Guaraní leaf-litter frog

Scientific classification
- Kingdom: Animalia
- Phylum: Chordata
- Class: Amphibia
- Order: Anura
- Family: Leptodactylidae
- Genus: Adenomera
- Species: A. guarani
- Binomial name: Adenomera guarani Zaracho, Lavilla, Carvalho, Motte & Basso, 2023

= Adenomera guarani =

- Authority: Zaracho, Lavilla, Carvalho, Motte & Basso, 2023

Species of frog

Adenomera guarani, the Guaraní leaf-litter frog, is a species of frog native to Paraguay, Argentina, and Brazil. The frog is named for the Guaraní people which live in the same region as A. guarani.

== Description ==
Adenomera guarani exhibits between 6% and 8% genetic divergence from other species in Adenomera.

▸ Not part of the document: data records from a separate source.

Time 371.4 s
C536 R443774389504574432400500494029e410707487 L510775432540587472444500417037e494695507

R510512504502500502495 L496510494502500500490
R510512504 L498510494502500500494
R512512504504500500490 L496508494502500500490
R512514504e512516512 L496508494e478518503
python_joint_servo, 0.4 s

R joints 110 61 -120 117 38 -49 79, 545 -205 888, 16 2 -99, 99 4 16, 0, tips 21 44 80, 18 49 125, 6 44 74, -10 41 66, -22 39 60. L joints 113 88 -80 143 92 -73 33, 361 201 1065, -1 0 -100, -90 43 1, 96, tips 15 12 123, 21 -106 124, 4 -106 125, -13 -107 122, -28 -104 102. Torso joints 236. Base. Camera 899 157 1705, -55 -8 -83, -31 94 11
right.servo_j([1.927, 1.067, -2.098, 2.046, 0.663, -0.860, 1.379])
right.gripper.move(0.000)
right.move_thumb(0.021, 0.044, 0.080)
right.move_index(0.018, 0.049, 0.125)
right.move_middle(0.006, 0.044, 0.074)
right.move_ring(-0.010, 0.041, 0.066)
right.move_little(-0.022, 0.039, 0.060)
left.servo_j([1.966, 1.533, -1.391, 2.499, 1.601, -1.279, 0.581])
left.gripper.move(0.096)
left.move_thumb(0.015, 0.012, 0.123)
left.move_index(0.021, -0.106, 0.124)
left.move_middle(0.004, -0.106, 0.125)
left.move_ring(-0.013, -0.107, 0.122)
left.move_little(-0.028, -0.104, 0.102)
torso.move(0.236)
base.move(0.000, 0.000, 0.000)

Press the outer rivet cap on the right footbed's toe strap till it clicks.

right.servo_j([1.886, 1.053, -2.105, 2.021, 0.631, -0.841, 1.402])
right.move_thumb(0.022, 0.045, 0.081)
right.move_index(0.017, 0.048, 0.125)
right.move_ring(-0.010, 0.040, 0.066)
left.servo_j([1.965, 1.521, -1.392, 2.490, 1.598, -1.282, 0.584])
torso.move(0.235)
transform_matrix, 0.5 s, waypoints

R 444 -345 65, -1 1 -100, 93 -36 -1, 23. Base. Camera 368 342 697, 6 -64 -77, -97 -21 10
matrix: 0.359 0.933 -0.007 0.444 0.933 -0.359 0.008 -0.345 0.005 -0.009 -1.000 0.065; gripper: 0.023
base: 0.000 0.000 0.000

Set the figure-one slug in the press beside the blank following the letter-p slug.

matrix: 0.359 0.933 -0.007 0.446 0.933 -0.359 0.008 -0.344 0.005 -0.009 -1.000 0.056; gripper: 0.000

Males have a snout-vent length of 23.1 mm, while those of females measure about 22.9 mm. Males and females have similar foot lengths, measuring around 11.5 mm. Heads are wider than their length, with males possessing a head width of 8.3 mm and a head length of 7.7 mm; in contrast, females have a head width of 8.1 mm and a head length of 7.5 mm.

Advertisement calls of A. guarani have a repetition rate of 73-147 per minute, which is fewer than some other Adenomera species, such as Adenomera diptyx.